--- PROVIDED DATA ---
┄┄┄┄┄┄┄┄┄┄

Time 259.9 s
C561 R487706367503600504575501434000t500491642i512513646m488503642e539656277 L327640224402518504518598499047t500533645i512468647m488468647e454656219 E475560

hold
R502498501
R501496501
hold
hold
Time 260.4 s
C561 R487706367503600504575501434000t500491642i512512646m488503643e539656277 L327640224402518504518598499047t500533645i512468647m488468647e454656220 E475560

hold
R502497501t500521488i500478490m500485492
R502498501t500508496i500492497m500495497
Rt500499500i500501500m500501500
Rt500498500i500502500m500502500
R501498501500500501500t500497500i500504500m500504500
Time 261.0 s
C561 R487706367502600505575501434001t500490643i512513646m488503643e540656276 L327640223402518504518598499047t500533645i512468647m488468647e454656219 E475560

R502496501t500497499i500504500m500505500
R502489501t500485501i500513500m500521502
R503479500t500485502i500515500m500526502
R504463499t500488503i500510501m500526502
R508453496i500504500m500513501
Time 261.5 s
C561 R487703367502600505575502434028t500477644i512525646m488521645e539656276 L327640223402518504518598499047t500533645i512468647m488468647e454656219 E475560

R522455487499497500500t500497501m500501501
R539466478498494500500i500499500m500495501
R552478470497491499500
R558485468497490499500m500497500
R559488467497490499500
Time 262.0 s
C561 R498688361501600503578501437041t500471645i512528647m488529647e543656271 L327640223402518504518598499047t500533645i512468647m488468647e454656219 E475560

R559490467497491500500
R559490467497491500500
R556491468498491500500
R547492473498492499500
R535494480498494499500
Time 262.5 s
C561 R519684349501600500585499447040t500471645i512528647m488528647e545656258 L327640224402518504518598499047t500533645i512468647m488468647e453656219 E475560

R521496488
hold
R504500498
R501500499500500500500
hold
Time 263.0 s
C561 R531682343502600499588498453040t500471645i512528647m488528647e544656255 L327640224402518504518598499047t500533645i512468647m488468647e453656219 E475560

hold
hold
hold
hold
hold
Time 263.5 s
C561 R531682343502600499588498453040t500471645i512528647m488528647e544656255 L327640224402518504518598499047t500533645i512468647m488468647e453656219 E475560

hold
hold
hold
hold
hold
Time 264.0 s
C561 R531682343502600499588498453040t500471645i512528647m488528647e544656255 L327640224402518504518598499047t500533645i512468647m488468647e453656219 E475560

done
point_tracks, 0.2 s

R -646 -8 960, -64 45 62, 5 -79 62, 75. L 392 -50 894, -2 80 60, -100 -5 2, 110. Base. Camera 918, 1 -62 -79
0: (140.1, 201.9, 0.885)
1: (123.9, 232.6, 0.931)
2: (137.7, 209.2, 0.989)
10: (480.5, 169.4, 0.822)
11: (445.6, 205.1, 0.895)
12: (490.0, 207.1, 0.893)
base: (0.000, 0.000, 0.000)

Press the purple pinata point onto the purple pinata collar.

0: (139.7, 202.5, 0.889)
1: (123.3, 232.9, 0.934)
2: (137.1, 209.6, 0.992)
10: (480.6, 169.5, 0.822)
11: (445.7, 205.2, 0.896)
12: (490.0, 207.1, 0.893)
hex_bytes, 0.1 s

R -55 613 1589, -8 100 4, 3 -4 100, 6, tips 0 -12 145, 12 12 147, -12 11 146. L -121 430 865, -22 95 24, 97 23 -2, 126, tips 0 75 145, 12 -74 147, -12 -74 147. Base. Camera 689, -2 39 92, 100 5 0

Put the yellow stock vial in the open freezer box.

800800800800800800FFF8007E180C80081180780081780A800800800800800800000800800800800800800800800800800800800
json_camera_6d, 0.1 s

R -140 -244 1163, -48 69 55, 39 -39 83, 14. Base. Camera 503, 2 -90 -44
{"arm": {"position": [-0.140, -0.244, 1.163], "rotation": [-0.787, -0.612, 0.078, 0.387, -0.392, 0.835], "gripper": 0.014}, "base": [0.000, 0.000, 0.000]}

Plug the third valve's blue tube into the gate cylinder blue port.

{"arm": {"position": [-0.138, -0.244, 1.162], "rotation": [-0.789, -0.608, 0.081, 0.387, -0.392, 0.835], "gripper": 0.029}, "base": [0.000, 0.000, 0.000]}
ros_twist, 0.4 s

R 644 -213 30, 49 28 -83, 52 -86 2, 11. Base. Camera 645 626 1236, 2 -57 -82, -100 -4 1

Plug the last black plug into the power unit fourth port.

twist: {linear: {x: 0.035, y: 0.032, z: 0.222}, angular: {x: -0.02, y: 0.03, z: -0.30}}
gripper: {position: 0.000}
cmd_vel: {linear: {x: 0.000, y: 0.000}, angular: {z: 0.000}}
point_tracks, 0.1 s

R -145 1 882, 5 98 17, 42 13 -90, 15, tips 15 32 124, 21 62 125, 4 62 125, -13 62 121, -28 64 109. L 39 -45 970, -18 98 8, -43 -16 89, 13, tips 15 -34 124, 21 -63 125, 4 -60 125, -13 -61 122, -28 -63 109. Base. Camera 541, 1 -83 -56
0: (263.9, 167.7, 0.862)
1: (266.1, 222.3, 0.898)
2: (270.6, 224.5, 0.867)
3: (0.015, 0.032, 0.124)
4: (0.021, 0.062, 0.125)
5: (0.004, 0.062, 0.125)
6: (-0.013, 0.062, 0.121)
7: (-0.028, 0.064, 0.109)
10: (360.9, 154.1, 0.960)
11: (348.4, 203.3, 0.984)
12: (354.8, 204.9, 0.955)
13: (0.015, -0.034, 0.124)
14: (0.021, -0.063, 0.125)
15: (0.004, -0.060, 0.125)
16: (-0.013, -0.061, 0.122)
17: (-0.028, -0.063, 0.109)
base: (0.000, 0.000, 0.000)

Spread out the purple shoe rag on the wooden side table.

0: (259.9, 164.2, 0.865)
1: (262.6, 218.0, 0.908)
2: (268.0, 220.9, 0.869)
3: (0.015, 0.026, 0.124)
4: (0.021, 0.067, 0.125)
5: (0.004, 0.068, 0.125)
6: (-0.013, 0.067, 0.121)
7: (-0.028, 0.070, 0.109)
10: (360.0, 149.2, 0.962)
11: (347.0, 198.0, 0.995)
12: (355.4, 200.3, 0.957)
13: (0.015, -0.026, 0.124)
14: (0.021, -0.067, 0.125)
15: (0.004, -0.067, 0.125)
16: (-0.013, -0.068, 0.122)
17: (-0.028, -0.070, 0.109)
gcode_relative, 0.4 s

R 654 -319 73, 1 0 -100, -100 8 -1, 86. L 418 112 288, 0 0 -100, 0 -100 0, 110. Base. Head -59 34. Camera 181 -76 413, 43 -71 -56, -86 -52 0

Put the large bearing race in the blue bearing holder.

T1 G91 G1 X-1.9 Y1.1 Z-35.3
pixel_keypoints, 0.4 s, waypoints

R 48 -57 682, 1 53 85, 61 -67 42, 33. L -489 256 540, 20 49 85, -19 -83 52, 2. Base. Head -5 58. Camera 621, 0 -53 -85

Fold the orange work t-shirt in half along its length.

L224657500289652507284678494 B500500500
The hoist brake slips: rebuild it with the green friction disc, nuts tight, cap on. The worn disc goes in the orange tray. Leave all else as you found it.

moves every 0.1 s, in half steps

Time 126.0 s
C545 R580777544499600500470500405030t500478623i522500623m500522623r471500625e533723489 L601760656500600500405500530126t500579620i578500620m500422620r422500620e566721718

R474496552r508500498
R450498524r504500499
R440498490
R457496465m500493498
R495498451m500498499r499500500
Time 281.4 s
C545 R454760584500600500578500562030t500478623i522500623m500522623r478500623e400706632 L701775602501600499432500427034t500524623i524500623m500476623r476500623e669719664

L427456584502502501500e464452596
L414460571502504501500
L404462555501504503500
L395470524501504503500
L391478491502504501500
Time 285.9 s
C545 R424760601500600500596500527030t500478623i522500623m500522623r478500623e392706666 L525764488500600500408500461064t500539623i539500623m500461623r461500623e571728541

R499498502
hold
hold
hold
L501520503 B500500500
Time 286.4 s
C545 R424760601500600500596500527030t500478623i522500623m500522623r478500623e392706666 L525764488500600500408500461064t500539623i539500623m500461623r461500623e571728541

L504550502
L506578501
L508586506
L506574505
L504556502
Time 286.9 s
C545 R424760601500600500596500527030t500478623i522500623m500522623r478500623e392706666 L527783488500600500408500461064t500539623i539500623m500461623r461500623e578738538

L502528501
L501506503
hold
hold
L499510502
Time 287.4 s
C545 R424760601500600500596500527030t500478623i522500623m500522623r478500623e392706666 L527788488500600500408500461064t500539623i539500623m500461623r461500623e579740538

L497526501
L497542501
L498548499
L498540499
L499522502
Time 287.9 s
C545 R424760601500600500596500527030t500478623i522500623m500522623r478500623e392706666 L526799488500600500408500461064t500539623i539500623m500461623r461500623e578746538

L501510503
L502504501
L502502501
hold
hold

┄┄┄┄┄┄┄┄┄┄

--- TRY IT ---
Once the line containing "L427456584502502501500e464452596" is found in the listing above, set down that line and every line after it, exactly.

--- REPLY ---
L427456584502502501500e464452596
L414460571502504501500
L404462555501504503500
L395470524501504503500
L391478491502504501500
Time 285.9 s
C545 R424760601500600500596500527030t500478623i522500623m500522623r478500623e392706666 L525764488500600500408500461064t500539623i539500623m500461623r461500623e571728541

R499498502
hold
hold
hold
L501520503 B500500500
Time 286.4 s
C545 R424760601500600500596500527030t500478623i522500623m500522623r478500623e392706666 L525764488500600500408500461064t500539623i539500623m500461623r461500623e571728541

L504550502
L506578501
L508586506
L506574505
L504556502
Time 286.9 s
C545 R424760601500600500596500527030t500478623i522500623m500522623r478500623e392706666 L527783488500600500408500461064t500539623i539500623m500461623r461500623e578738538

L502528501
L501506503
hold
hold
L499510502
Time 287.4 s
C545 R424760601500600500596500527030t500478623i522500623m500522623r478500623e392706666 L527788488500600500408500461064t500539623i539500623m500461623r461500623e579740538

L497526501
L497542501
L498548499
L498540499
L499522502
Time 287.9 s
C545 R424760601500600500596500527030t500478623i522500623m500522623r478500623e392706666 L526799488500600500408500461064t500539623i539500623m500461623r461500623e578746538

L501510503
L502504501
L502502501
hold
hold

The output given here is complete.